Failure to Conduct and Document Required Care Conferences
Penalty
Summary
The deficiency involves the facility’s failure to complete and document comprehensive care conferences at required intervals in accordance with care plan regulations and facility policy. For one resident with Parkinson’s disease with dyskinesia, cognitive communication deficit, hemiplegia and hemiparesis following cerebral infarction, transient cerebral ischemic attack, type II diabetes mellitus, and major depressive disorder, the record showed multiple MDS assessments over a one-year period, including annual, quarterly, and significant change assessments. However, only two care conferences were documented during the last 12 months, despite the expectation that care conferences be conducted quarterly with the resident and family when possible. The Unit Care Coordinator confirmed that no additional care conference documentation existed for this resident beyond the notes dated 04/21/25 and 01/02/26. A second resident, with diagnoses including aphasia following cerebrovascular disease, cerebral infarction, type II diabetes mellitus, unsteadiness on feet, difficulty in walking, coagulation defect, depression, and muscle weakness, also had multiple MDS assessments completed over the review period, including quarterly and annual assessments. The record contained a note that a care conference was offered to the resident’s representative, who declined to attend, but there was no documentation of any care conferences for the most recent 12 months. The Unit Care Coordinator confirmed that no other care conference documentation was available for this resident. Facility policy stated that periodic care conferences involving the resident, family, and the interdisciplinary team are part of the care planning process, but the required periodic care conferences and corresponding documentation were not completed for these two residents.
Plan Of Correction
THIS PLAN OF CORRECTION SERVES AS BERKELEY SQUARE'S CREDIBLE ALLEGATION OF SUBSTANTIAL COMPLIANCE AS OF June 1, 2026. Without admitting or denying the validity or existence of the alleged deficiencies, Berkeley Square provides the following Plan of Correction: F657 The facility will continue to document completion of care conferences at the required intervals for all residents, including residents #04 & #15. To ensure compliance with this standard the following measures have be taken: 1. The social service designee and the inter- disciplinary team were re-educated by the administrator to the facility policy "Care Conference" on 4/29/26 and verbalized understanding. 2. Care conferences for resident #04 and resident #15 were conducted on or before 4/29/2026 by the interdisciplinary team. 3. Review of all other residents was conducted by the social service designee to validate and ensure that care conference schedule is up to date with timely care conferences scheduled for them on 4/15/2026. Audits of care conferences to be completed weekly for four weeks and then monthly after that by the social service designee. Documentation of the care conference including any identified concerns in the medical record.

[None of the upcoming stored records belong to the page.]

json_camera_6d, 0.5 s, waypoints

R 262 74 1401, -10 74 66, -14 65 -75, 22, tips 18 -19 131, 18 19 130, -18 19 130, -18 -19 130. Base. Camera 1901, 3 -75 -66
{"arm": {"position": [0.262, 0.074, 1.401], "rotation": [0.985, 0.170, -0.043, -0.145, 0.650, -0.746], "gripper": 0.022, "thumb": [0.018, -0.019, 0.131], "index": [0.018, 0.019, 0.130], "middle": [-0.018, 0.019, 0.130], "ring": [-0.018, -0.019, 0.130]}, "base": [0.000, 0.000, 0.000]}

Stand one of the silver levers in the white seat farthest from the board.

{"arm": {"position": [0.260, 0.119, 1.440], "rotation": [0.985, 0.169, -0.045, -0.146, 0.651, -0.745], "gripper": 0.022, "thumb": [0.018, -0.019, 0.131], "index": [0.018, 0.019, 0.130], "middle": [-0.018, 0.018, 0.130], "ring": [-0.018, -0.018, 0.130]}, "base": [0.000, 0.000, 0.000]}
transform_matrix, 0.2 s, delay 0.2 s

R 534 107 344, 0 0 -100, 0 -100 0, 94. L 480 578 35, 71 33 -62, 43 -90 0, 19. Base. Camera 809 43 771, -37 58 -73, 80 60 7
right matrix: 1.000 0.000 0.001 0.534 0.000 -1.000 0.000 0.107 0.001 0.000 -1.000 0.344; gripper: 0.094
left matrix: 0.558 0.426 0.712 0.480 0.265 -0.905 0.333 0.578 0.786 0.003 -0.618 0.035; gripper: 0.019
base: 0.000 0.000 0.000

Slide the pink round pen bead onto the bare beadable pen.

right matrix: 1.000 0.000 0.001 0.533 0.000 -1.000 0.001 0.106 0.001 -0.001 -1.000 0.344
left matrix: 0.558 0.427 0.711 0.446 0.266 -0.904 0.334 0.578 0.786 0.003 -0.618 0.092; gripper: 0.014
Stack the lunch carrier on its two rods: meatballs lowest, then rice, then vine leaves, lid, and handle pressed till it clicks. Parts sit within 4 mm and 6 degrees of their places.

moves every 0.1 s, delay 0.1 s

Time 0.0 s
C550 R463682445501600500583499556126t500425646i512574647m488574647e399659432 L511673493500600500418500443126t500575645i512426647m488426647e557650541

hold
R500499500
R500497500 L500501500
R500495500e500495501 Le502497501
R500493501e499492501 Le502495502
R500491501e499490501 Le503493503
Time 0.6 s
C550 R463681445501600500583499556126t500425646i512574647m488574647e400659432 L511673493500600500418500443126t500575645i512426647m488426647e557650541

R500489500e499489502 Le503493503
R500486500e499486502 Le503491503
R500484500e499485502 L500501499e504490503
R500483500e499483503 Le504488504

Administrator to validate audits/compliance and provide additional training as needed. Administrator will present results of these audits to QAPI committee for ongoing monitoring and further direction.

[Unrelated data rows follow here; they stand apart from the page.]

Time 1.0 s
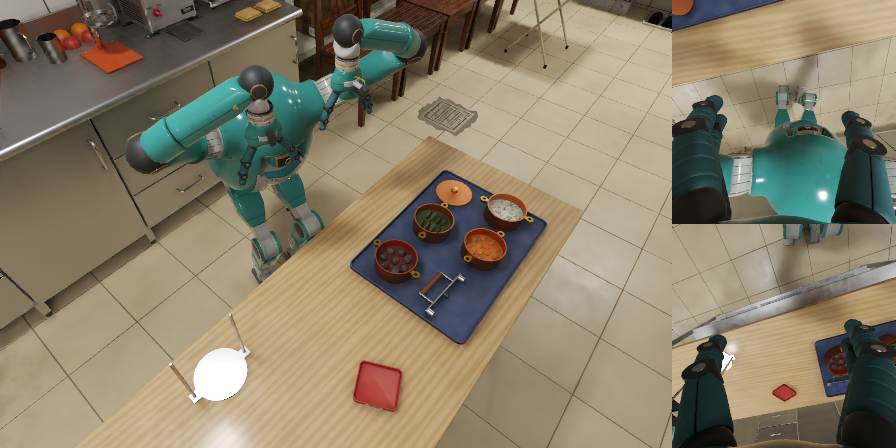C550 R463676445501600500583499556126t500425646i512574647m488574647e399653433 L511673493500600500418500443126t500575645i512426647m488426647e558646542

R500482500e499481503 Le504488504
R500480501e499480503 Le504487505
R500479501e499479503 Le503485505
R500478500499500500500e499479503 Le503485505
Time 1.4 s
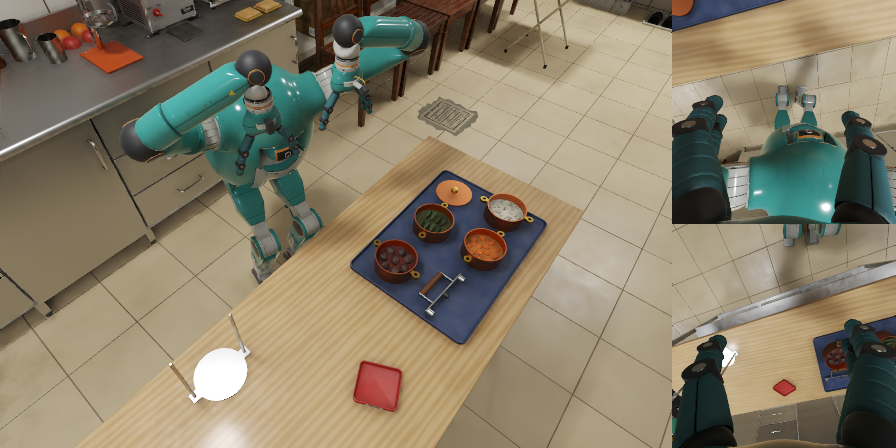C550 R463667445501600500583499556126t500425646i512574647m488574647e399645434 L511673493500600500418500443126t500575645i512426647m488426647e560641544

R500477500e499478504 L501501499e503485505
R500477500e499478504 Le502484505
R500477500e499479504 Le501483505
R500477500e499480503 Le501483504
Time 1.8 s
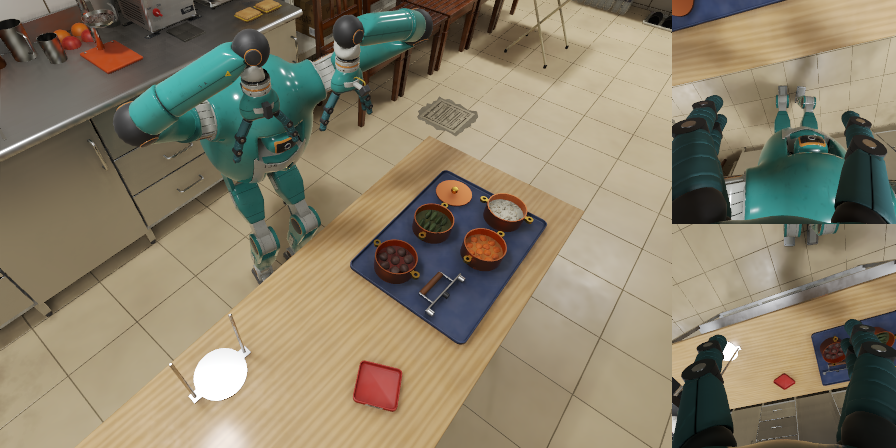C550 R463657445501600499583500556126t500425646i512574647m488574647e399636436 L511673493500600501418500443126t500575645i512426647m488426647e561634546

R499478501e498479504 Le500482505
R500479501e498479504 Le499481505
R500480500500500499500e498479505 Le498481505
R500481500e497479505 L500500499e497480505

Failure to Reevaluate Blood Glucose After Treatment for Hyperglycemia
Penalty
Summary
The facility failed to ensure that a resident with diabetes received treatment in accordance with professional standards of practice when nursing staff did not reevaluate the resident's blood glucose after treatment for severe hyperglycemia. The resident, admitted with diagnoses including Alzheimer's disease, type II diabetes mellitus, and depression, had physician orders for Humalog insulin on a sliding scale before meals, Lantus insulin 25 units daily, and lisinopril 5 mg daily. The resident required extensive assistance with activities of daily living, including transfers, toileting hygiene, eating, and bathing. On the evening in question, the resident's blood glucose was documented as 532 mg/dL, and the on-call provider was notified. The provider gave a new order to administer an additional 8 units of lispro (Humalog) and to recheck the blood glucose in 30 minutes. The electronic medication administration record showed that the blood glucose of 532 mg/dL was obtained at 9:00 p.m. and that the additional 8 units of lispro were administered at 9:21 p.m. However, there was no documentation in the resident's chart that the blood glucose was rechecked after the additional insulin was given. In an interview, the DON confirmed there was no evidence of reevaluation and verified that, according to the facility's "Abnormal Blood Glucose Procedure" policy, the resident should have been reevaluated and that the evaluation step should have been included in the progress note documentation.
Plan Of Correction
F684 The facility will continue to ensure all residents, including #03, receive treatment in accordance with professional standards of practice and reevaluated for hyperglycemia. To ensure compliance with this standard the following measures have been taken: 1. The director of nursing assessed resident #03, reviewed documentation and orders and found no ill effects immediately 4/16/26. 2. All licensed nurses were re-educated to facility policy "Blood Glucose Monitoring" by the Director of Nursing/designee in April 2026. 3. Audits of like-residents that require blood sugar checks to be completed by the director of nursing/designee two times a week for 4 weeks and then monthly after that to validate correct follow through when there is abnormally high blood glucose result. The Administrator will bring results of these audits to the QAPI committee for ongoing monitoring and further direction.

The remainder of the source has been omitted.